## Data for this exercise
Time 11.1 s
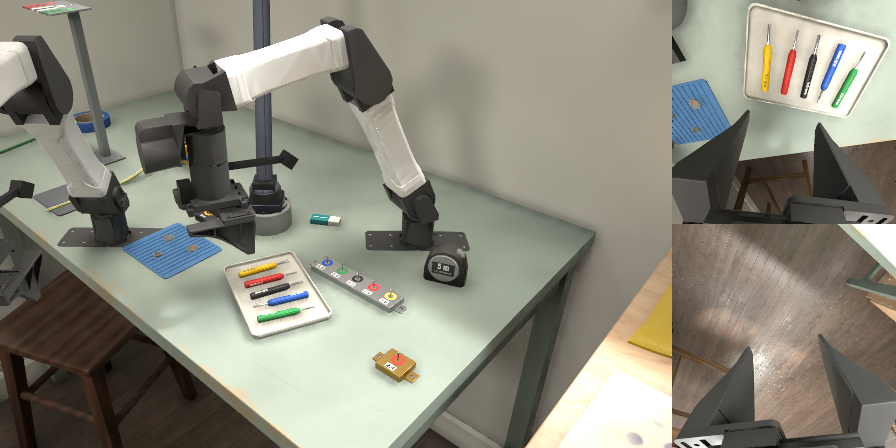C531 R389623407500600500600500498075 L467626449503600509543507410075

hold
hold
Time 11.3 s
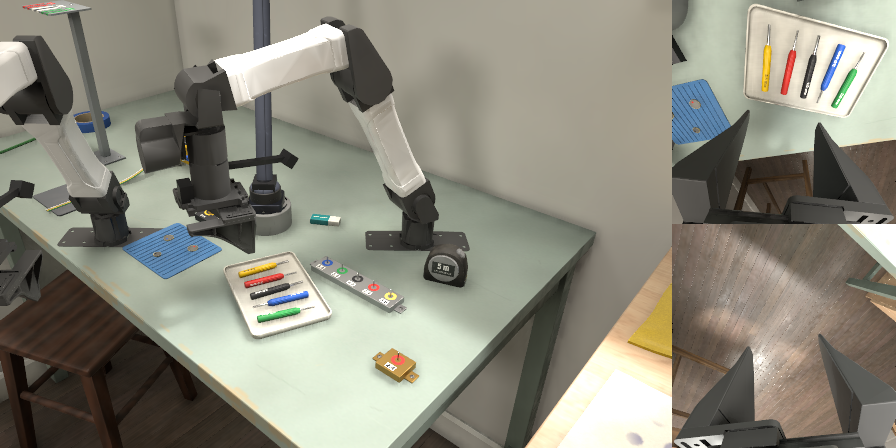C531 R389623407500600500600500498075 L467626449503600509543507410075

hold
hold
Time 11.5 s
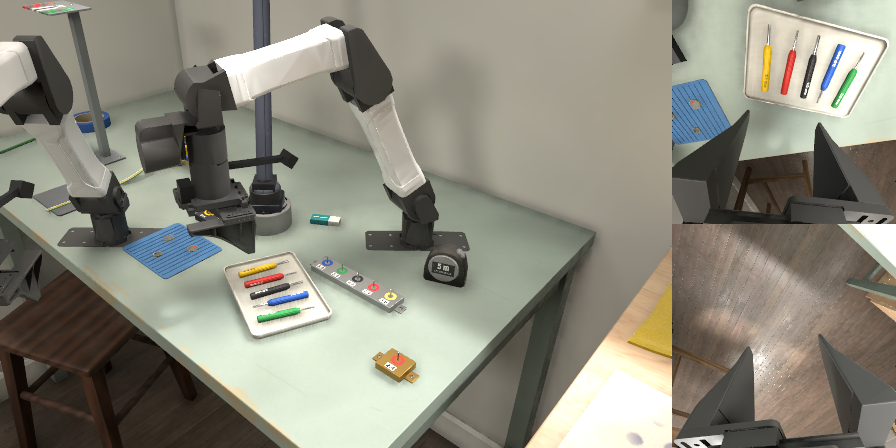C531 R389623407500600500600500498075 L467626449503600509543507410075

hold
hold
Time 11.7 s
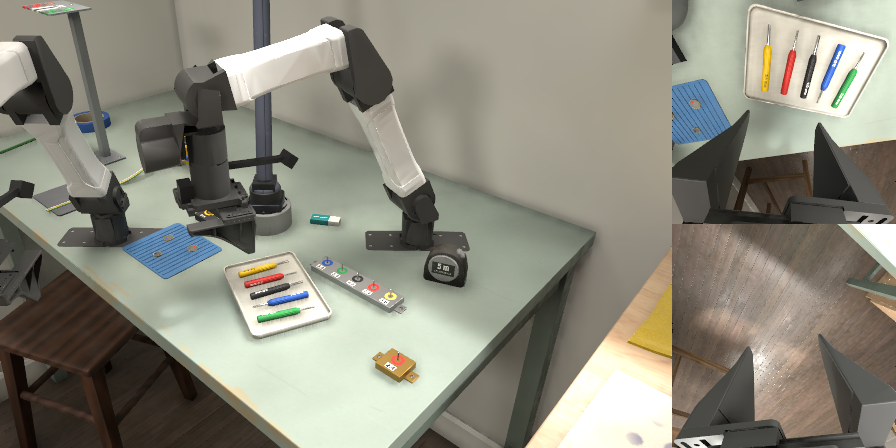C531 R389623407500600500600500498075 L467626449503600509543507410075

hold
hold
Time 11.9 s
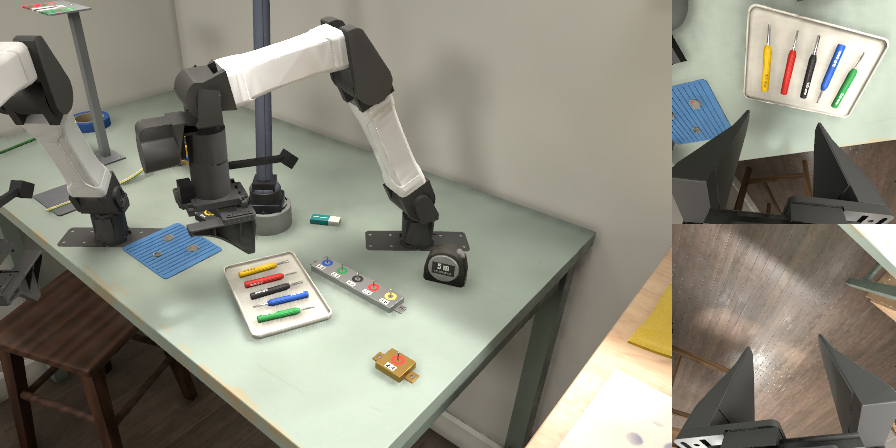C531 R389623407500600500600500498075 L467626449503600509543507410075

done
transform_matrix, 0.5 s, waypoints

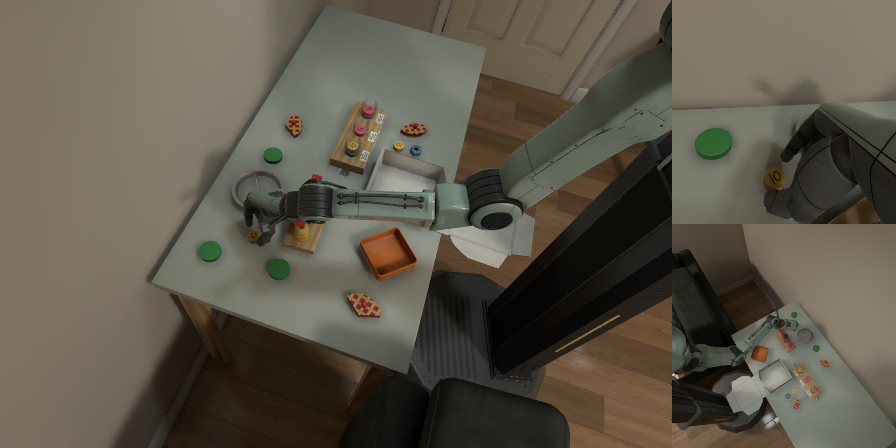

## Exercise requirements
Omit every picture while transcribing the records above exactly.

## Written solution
Time 11.1 s
C531 R389623407500600500600500498075 L467626449503600509543507410075

hold
hold
Time 11.3 s
C531 R389623407500600500600500498075 L467626449503600509543507410075

hold
hold
Time 11.5 s
C531 R389623407500600500600500498075 L467626449503600509543507410075

hold
hold
Time 11.7 s
C531 R389623407500600500600500498075 L467626449503600509543507410075

hold
hold
Time 11.9 s
C531 R389623407500600500600500498075 L467626449503600509543507410075

done
transform_matrix, 0.5 s, waypoints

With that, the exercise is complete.